= Culture of the Cayman Islands =

The culture of the Cayman Islands has been influenced by Afro-Caribbeans of Jamaica, colonists of Great Britain. In the 21st century, approximately 113 nationalities make up the residents on the three islands comprising the country. The total population of the Cayman Islands is 81,546 people spread throughout the island group, with the majority of the people found on Grand Cayman. Roughly 37,000 are generational Caymanians, with the remainder being immigrants, their children, and permanent residents.

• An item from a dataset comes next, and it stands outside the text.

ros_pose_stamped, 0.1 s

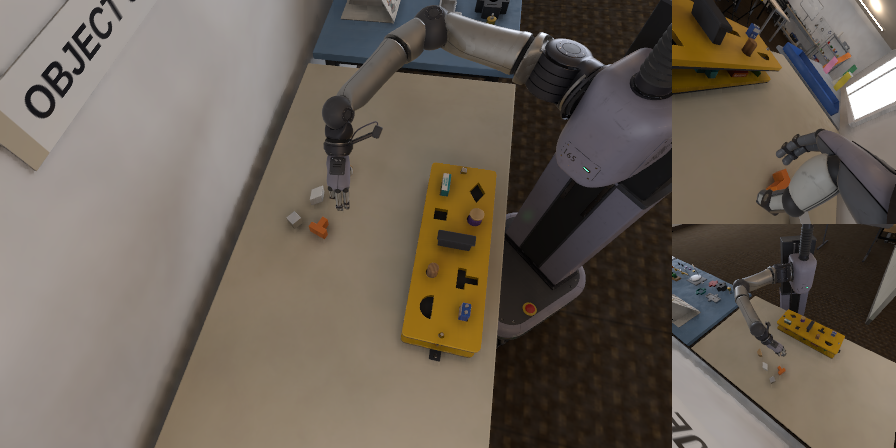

In the past, most of the people of the Cayman Islands got their livelihood from the sea through fishing, turtle harvesting, and as merchant seamen. Cayman Sea Salt and Cayman Logwood products are now locally made and exported. In the 21st century the islands have thrived in the finance and tourism sectors.

==Religion==

The influences of American and European culture are most evident in the religion of the Cayman Islands, where Christianity is the most practiced religion. Within the island group, Christian denominations include Anglican, Baptist, Catholicism, Church of God, Presbyterian, and United Church, among others. Because religion is an important aspect of the culture of the Cayman Islands, most of the local businesses as well as the harbors and ports are closed on Sundays. The same establishments are closed on Christmas days. The Cayman Islands also hosts a growing Jewish community.

==Language==

British English is the most commonly spoken language in the Cayman Islands, albeit with a distinctive Caymanian dialect. Jamaican patois is also commonly spoken in the Cayman Islands, and younger Caymanian generations have adopted certain Jamaican terms and expressions.

==Cuisine==

The food of the Cayman Islands includes traditional Afro-Caribbean fare such as cassava, johnny cake, breadfruit, plantain, and meat pie. Jamaican cuisine has also been an influence in the Cayman Islands, and jerk seasoning has come into common use on meat dishes such as chicken, fish and pork. Curry is also used frequently in rice, chicken, and fish dishes. Traditional Caymanian fare includes dishes made from turtle meat, conch, goat, and fish such as grouper and snapper, with locally produced Cayman sea salt.